FAO to promote organic farming

Hyderabad, March 23 | Updated: Mar 24 2005, 05:30am hrs
In a bid to improve soil conditions and reduce the use of chemicals in agriculture practices, the Food and Agriculture Organization (FAO) plans to take up organic farming methods in the country on a pilot basis. The programme is expected to commence shortly in Andhra Pradesh, Uttaranchal, West Bengal, Sikkim and Maharashtra, according to Daniel Gustafson, FAO representative for India and Bhutan.

The cost of the project is about $2 million and will be operational for three years, Mr Gustafson told FE. Experience in other countries shows that the production will increase with the use of organic manure. Besides, the product will be widely marketable, he added.

The UN organisation has taken up this programme keeping in view the increased incidences of pesticide residues in some commodities, especially among horticultural produces both for export as well as domestic markets.

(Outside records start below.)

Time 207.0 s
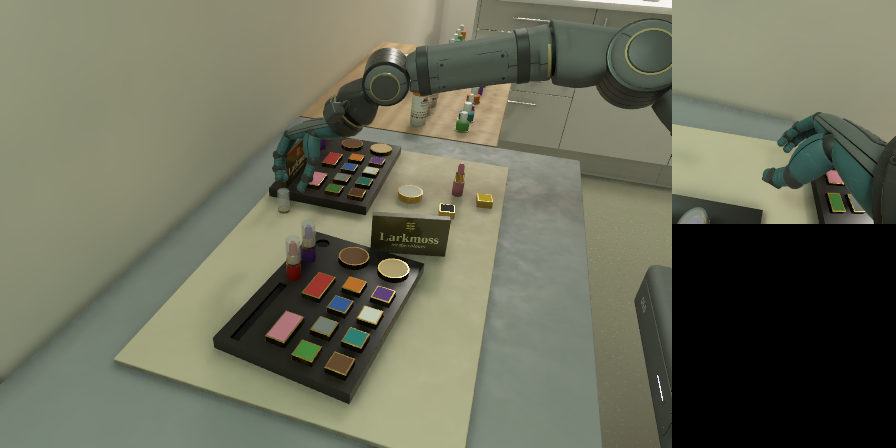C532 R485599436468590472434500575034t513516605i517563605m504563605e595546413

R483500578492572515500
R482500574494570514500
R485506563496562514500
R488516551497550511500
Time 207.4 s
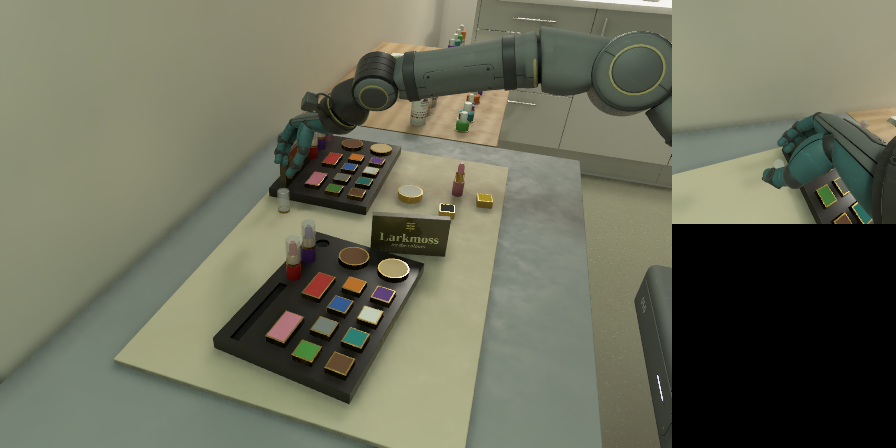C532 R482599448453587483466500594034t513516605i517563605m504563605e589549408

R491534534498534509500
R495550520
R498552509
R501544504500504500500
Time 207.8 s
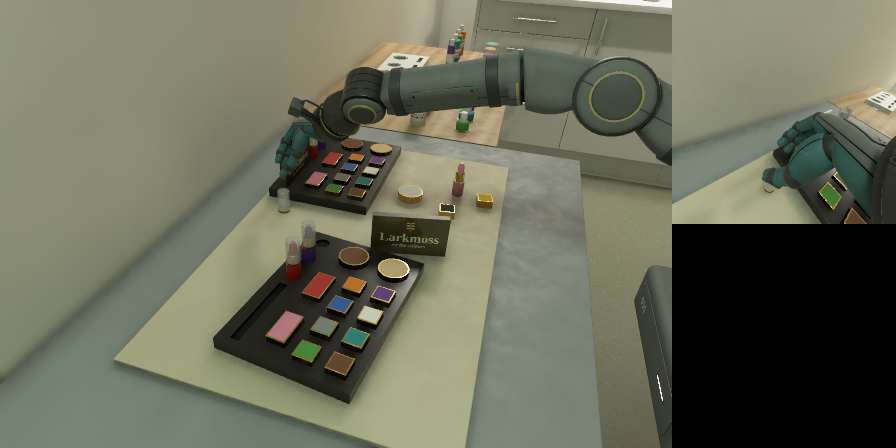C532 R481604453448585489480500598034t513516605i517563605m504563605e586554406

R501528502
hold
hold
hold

Mr Gustafson said that the programme will be taken up in collaboration with the Indian Council for Agriculture Research (ICAR), National Organic Cultivation Research Institute, Ghaziabad, Central Research Institute for Dryland Agriculture (CRIDA), among others.

We will provide all required logistics including a portion of finances to these organisations, he added.

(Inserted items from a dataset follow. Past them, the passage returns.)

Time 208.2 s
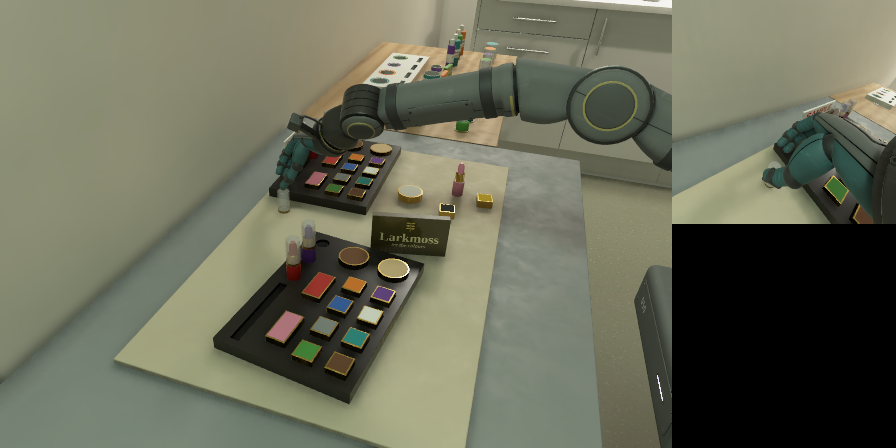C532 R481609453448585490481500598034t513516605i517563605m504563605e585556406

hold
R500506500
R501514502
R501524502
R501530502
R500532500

The programme will focus on all kinds of crops including vegetables, fruits, medicinal and aromatic plants. The products will be certified to enable farmers to export to the US and European countries. We are also planning for group certification for the produce to help small farmers. The programme will organise meeting programmes with the farmers or self-help groups or mutually-aided cooperative societies (MACS) to certify the product, which will be more economical, Mr Gustafson pointed out. On an average, it takes about two years to attain the level of certification.

Incidentally, APEDA is also planning for group certification and has proposed to introduce this scheme next month facilitating small and marginal farmers.